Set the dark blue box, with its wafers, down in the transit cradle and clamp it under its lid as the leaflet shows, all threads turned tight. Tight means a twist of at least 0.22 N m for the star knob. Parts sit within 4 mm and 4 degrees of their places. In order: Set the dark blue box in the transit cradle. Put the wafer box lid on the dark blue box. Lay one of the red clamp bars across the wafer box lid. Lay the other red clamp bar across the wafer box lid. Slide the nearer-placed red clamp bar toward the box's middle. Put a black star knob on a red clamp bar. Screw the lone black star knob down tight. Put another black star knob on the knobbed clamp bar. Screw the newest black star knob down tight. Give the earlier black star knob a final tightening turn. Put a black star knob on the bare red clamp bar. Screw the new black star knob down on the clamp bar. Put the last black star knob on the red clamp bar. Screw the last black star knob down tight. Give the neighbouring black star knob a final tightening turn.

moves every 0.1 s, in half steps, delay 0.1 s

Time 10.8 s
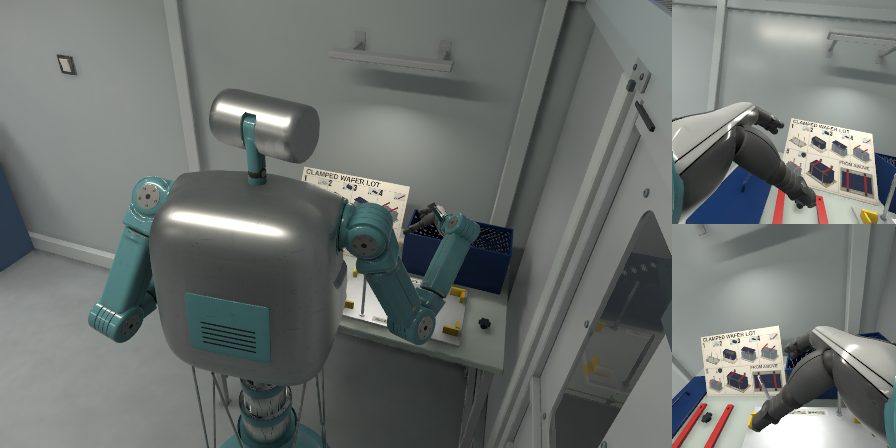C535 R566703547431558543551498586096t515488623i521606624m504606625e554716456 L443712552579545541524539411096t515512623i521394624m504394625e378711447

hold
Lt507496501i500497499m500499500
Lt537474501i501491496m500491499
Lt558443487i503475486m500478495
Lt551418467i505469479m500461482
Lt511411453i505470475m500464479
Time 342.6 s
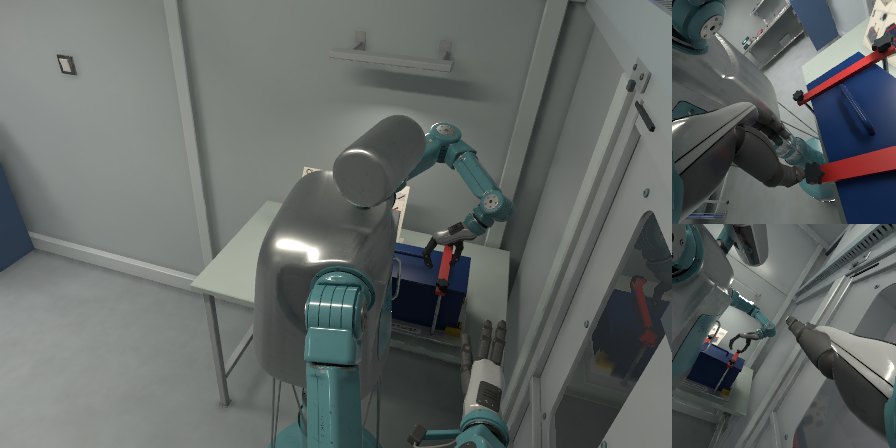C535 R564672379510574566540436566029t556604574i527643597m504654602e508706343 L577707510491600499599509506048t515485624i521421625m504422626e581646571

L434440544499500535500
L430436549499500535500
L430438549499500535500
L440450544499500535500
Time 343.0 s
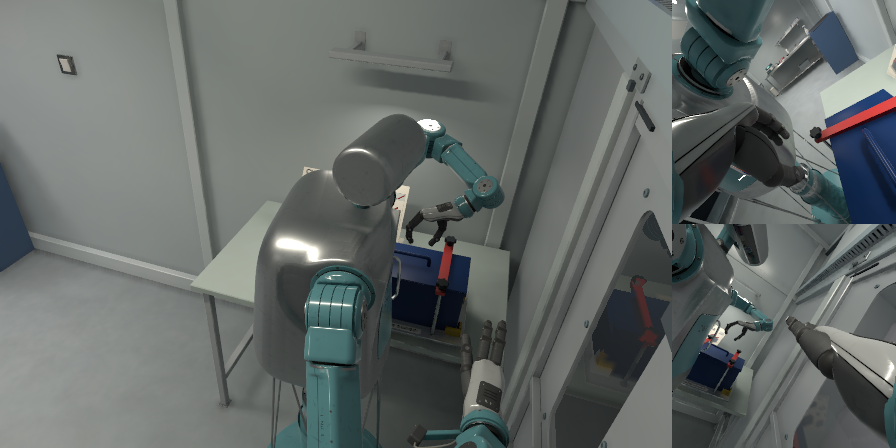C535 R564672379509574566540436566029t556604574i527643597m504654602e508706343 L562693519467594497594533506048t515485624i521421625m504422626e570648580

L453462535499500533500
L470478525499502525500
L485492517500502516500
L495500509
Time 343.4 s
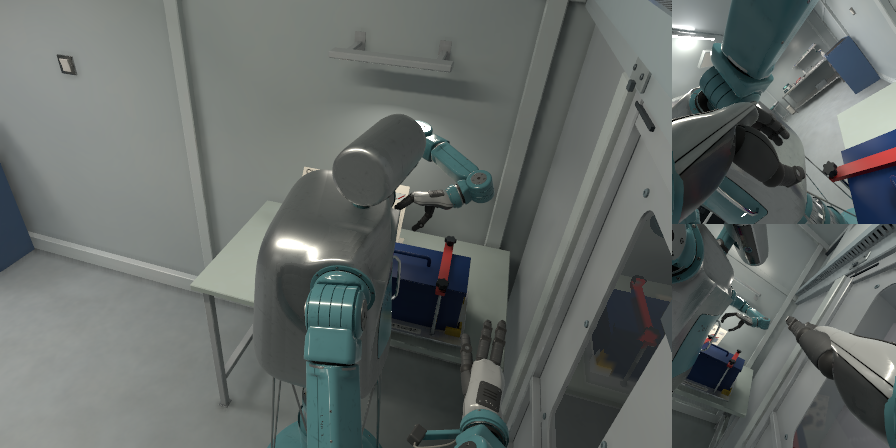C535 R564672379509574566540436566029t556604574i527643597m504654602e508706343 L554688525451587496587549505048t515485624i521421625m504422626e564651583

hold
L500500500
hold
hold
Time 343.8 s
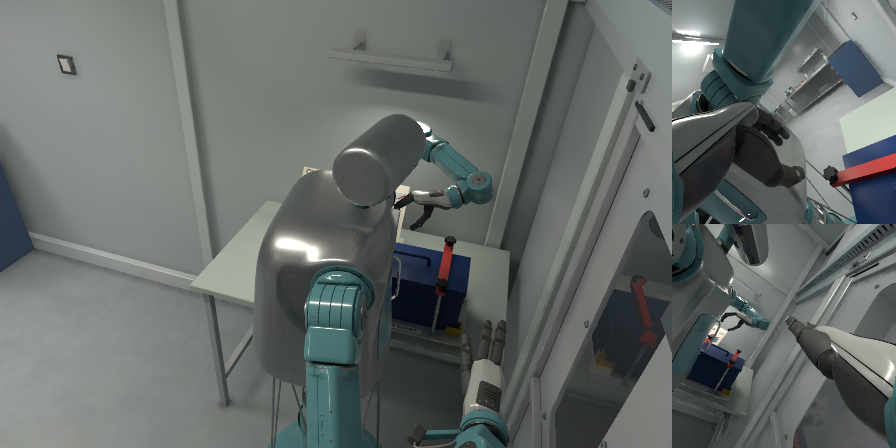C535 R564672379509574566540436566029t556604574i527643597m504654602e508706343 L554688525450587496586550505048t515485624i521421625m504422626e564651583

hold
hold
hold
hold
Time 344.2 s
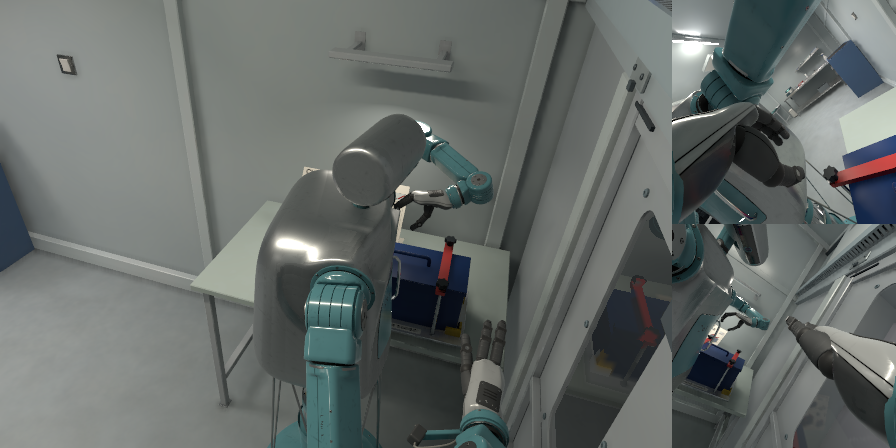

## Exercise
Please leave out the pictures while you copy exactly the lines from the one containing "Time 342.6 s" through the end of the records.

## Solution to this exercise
Time 342.6 s
C535 R564672379510574566540436566029t556604574i527643597m504654602e508706343 L577707510491600499599509506048t515485624i521421625m504422626e581646571

L434440544499500535500
L430436549499500535500
L430438549499500535500
L440450544499500535500
Time 343.0 s
C535 R564672379509574566540436566029t556604574i527643597m504654602e508706343 L562693519467594497594533506048t515485624i521421625m504422626e570648580

L453462535499500533500
L470478525499502525500
L485492517500502516500
L495500509
Time 343.4 s
C535 R564672379509574566540436566029t556604574i527643597m504654602e508706343 L554688525451587496587549505048t515485624i521421625m504422626e564651583

hold
L500500500
hold
hold
Time 343.8 s
C535 R564672379509574566540436566029t556604574i527643597m504654602e508706343 L554688525450587496586550505048t515485624i521421625m504422626e564651583

hold
hold
hold
hold
Time 344.2 s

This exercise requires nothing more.